With Friends Like These
15 Apr, 2004 · 1367
Lila Rajiva notes that Pakistan’s MNNA status rewards its sponsorship of terrorism and alienates India
George Bush’s game-plan for terrorism has had its bizarre moments: stalling on the 9-11 investigation was one; standing up Osama to tango with Saddam was another. But when, on 18 March 2004, Secretary Powell made Pakistan a Major Non-NATO Ally (MNNA), a status also shared by Japan, Australia, New Zealand, Israel, and Egypt, we enter the world of Mad Hatters, Red Queens, and vanishing Cheshire cats.
Pakistan’s Musharraf is being rewarded for his help in investigating the leak of nuclear secrets by top scientist, A. Q. Khan, to Libya, Iran, and North Korea, despite a good chance that Musharraf knew, turned a blind eye, and has therefore pardoned Khan. The MNNA status brings a few plums with it – Pakistan gets to store US-owned military stockpiles outside US bases, gets easier terms and priority on defense purchases, and becomes eligible to buy depleted uranium ammunition.
A rather tidy deal for a country which, since its creation in 1947 has been front and center in the lurid annals of terrorism. In a 1998 interview, National Security Advisor Brzezinski admitted that the CIA, using Saudi money, and working through Pakistan’s Inter-Service Intelligence (ISI), destabilized the pro-Soviet Afghan government deliberately to provoke an invasion that would lead to a Soviet Vietnam. Saudi Arabia and the U.S. channeled some 40 billion dollars through the ISI to mujahedeen fighters from all over the world. Unaware of this, they believed that they were fighting a jihad against godless communism. Osama Bin Laden, with his Saudi royal ties, fit the ISI bill exactly for a Saudi connection that would ensure royal money flowing in. Meanwhile, the rebels’ drug trafficking was tacitly sanctioned, the funds going to sponsor madrassas and military training. No wonder then that former Pakistani Prime Minister, Benazir Bhutto had warned that, in funding the Islamic freedom fighters, the U.S. was creating a Frankenstein monster.
But the ISI’s terrorist ties are even more blatant: Pakistan’s Bank of Credit and Commerce International (BCCI) funds financed practically every major terrorist network in the world; Saeed Sheikh, a central figure in the financing of 9/11, was earlier trained and defended by the ISI; the Taliban was midwifed by the ISI and therefore indirectly by the CIA; ISI head, Lt. Gen. Mahmoud Ahmed was linked to the wiring of 100,000 dollars to Mohammed Atta, one of the WTC bombers prior to 9/11, and met top US government officials both before and after the attack.
All this is a matter of public record. So, a theocratic military government that even the US government admits sponsors terrorism is now its ally, and the press has nothing to say about it.
Afghanistan is only the best known of Pakistan’s terrorist credentials. Pakistan was involved in terrorism much before that, beginning with the bankrolling of insurgency in Kashmir soon after its ruler acceded to India in 1947. Democratic India has had Muslims in high office, but Pakistan, in the hands of corrupt military juntas since the late 50’s, is a theocracy, run by a well-heeled minority for whom war is a lucrative business and where madrassas churn out generations of jihadists who can supply the common fodder for that war.

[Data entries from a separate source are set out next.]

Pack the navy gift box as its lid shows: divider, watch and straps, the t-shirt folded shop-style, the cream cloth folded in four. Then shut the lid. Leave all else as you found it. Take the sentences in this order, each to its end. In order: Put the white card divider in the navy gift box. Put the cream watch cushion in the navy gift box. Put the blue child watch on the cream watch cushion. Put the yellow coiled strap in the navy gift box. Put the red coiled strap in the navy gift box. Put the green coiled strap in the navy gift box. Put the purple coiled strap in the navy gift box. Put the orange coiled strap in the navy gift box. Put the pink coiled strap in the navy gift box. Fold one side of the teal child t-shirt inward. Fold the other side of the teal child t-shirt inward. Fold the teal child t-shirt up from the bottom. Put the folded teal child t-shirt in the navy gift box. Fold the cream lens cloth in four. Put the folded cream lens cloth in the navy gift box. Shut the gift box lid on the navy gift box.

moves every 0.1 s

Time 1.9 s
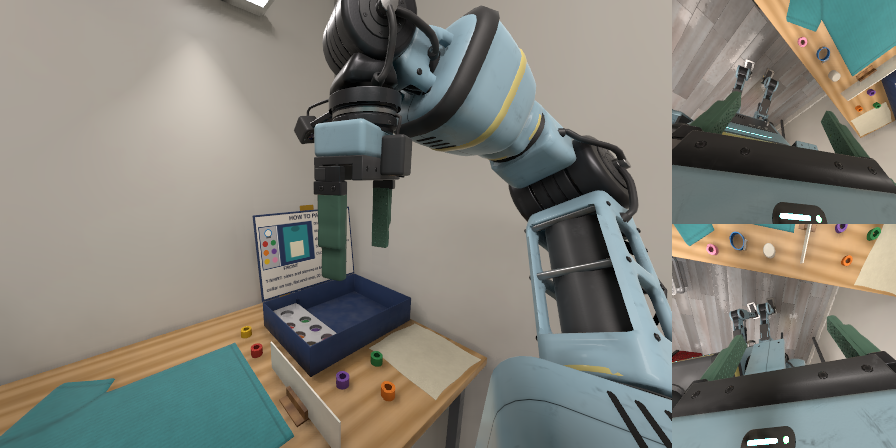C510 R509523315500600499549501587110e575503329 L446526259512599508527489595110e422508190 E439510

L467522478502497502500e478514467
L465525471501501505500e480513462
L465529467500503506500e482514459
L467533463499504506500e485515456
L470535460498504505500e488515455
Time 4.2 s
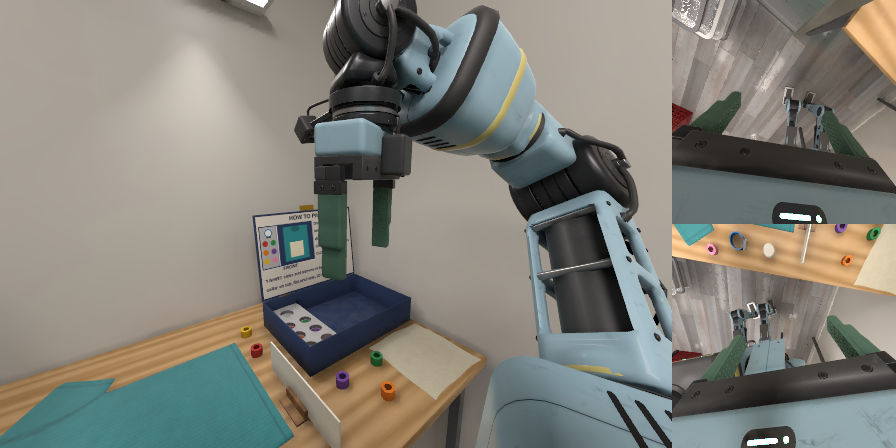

Suffering from paranoia about its more powerful neighbor, the Pakistani junta has been inciting insurrection in India for quite some time using the same tactics that it used in dismembering Soviet central Asia.
After pro-India Bangladesh leader Mujibur Rehman was killed, Bangladeshi intelligence started receiving ISI help to foment trouble across its eastern border with India. In the 1980’s, the ISI was involved in funding Sikh fundamentalists fighting to dismember the Punjab. In these brazen politics, religious fundamentalists, Sikh or Muslim, are cannon fodder to achieve military objectives.
What are we missing here? Could it be that the Bush government is not interested in pursuing the terrorist threat, but in covering up its own complicity with the ISI in creating the threat in the first place? Or is this part of another “great game” being played by the U.S. and the U.K. for control of the oil and gas in Central Asia, from where fuel can be piped to the vast Asian market? In this game the control of Afghanistan, through which the most viable pipe line runs, is paramount. Otherwise, what are we to make of the US courting Pakistan but downgrading India, a country which has been democratic and secular, since its inception and has been actively fighting terrorism for much longer than the US?